Update batch size and timeout depending on performance concerns
Update the app/config and docker-compose file to adjust for username/passwords. Default config will work but is not secure
Create the images and start the containers by running:
docker-compose up --build
All three containers should be connected to the bridge network. To confirm:
docker network inspect bridge
... "Containers": { "07438906aac61339c45b37986ea68a5c42adabf8e8a995f5e6c02bfcd9ff9b4a": { "Name": "hopeful_engelbart", "EndpointID": "4e653200a67ab063e9f4c3960c60f214cbf6a11edf00377b20175255361852a8", "MacAddress": "02:42:ac:11:00:02", "IPv4Address": "172.17.0.2/16", "IPv6Address": "" }, "923d330549de31901a1086e45c2169d8ffe17d772163e83d89dacf0b183b3ab0": { "Name": "log_explorer", "EndpointID": "72abef3f56ba724d111cad785ccf9b6cbc54e6b3af6973af3e78b3082a3ed945", "MacAddress": "02:42:ac:11:00:04", "IPv4Address": "172.17.0.4/16", "IPv6Address": "" }, "ff9ba85b1cd1c87867c465538d18848c7fde573b132447afa1596591aceeb83c": { "Name": "loggerator-db-1", "EndpointID": "f36a93cb41f381aad24189c931b71a61523f0afe73ca0c4449576d8b8959e0fd", "MacAddress": "02:42:ac:11:00:03", "IPv4Address": "172.17.0.3/16", "IPv6Address": "" } }, ...
Trigger Ingestion:
curl -X POST -d '{"host":"172.17.0.2", "port":8080, "timeout":1}' http://127.0.0.1:8000/logs --header "Content-Type:application/json"
Response:
{"host":"172.17.0.2","message":"Log ingestion completed at 2023-04-28 20:52:39.000278","port":8080,"timeout":1}
Note: params are optional if config has been adjusted appropriately.
View Logs:
curl -s -X GET 'http://127.0.0.1:8000/logs?limit=5'
Response:
{"count":5,"logs":["249.87.118.62 - marilyntorres [21/Jul/2000 11:47:23 +0000] \"GET /photos/121 HTTP/1.0\" 500 441","165.76.41.247 - markbutler [07/Jul/2000 03:48:05 +0000] \"PUT /photos/18 HTTP/1.0\" 403 390","149.37.226.15 - delectus_laudantium [04/Jul/2000 10:40:18 +0000] \"PUT /posts/22 HTTP/1.0\" 500 217","149.37.226.15 - delectus_laudantium [04/Jul/2000 10:20:22 +0000] \"GET /photos/35 HTTP/1.0\" 403 499","249.87.118.62 - marilyntorres [03/Jul/2000 09:37:39 +0000] \"POST /likes/188 HTTP/1.0\" 200 107"],"next":"/logs?page=2&limit=5"}
Protected params:
limit = Num records to return
page = Page to view in result set
Filters:
ip_address
user
datetime
method
requested_resource
protocol
code
bytes_sent
Any number and combination of filter parameters are available. Exact matches only.

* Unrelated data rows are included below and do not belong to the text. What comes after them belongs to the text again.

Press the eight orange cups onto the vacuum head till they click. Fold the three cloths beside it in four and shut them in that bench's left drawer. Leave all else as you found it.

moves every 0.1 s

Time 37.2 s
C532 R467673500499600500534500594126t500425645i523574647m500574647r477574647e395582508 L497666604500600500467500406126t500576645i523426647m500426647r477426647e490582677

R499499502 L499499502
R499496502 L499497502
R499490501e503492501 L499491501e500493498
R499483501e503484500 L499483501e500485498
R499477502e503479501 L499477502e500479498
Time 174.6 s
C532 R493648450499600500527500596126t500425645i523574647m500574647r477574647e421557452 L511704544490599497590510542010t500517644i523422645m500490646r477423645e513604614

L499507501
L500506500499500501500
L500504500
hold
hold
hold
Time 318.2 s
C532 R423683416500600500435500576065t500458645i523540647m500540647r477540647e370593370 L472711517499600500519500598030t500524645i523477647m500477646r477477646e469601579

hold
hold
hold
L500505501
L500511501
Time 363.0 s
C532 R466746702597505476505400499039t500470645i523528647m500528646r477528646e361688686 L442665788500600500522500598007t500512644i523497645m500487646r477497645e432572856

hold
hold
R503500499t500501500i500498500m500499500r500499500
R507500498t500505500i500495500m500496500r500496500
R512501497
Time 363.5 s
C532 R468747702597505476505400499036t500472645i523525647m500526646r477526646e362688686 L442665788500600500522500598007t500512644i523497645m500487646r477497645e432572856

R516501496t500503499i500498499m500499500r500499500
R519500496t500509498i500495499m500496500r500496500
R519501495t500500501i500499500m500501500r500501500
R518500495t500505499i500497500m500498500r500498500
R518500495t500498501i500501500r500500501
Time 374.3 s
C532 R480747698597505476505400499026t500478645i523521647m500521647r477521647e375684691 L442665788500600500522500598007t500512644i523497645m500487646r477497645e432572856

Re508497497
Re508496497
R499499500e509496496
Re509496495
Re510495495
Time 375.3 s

Result returns whole log enties in descending order by date. Also provided are total count, and a next value to paginate forward (if applicable)
To run the provided tests, execute the following from within the app directory:
python -m unittest tests_logs.py
There are gaps around testing the db, as I have less familiarity with mongo and how to mock it in flask. Requires additional tests around CRUD operations.